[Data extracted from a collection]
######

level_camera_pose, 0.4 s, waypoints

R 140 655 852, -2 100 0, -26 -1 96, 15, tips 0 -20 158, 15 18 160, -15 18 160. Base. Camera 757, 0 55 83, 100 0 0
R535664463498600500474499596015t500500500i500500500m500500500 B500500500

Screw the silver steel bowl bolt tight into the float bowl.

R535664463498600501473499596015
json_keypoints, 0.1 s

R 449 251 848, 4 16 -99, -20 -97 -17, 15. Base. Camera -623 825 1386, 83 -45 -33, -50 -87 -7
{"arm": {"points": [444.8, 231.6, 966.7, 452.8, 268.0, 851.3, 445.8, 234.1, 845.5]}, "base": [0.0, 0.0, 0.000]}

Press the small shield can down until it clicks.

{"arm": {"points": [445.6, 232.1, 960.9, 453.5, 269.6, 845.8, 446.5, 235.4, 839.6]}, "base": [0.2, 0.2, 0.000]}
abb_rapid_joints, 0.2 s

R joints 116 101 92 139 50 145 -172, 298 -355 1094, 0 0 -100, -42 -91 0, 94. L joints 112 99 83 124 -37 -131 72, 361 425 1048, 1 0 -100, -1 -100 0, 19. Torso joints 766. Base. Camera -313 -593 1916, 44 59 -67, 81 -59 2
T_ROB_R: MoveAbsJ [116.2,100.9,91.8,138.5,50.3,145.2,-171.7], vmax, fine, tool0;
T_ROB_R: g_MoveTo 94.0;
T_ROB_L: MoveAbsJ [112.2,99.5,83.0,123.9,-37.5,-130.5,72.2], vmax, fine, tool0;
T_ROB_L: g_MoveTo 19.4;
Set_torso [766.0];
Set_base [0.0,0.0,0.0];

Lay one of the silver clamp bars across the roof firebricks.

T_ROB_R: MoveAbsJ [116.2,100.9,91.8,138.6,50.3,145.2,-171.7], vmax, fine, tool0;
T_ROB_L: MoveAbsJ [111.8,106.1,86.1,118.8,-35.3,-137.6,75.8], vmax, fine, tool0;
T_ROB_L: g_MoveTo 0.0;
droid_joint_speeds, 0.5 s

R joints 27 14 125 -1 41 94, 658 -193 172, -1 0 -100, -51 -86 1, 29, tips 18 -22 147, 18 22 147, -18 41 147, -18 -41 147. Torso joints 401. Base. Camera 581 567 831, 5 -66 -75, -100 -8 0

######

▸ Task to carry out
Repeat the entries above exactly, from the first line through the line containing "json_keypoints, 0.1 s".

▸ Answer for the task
level_camera_pose, 0.4 s, waypoints

R 140 655 852, -2 100 0, -26 -1 96, 15, tips 0 -20 158, 15 18 160, -15 18 160. Base. Camera 757, 0 55 83, 100 0 0
R535664463498600500474499596015t500500500i500500500m500500500 B500500500

Screw the silver steel bowl bolt tight into the float bowl.

R535664463498600501473499596015
json_keypoints, 0.1 s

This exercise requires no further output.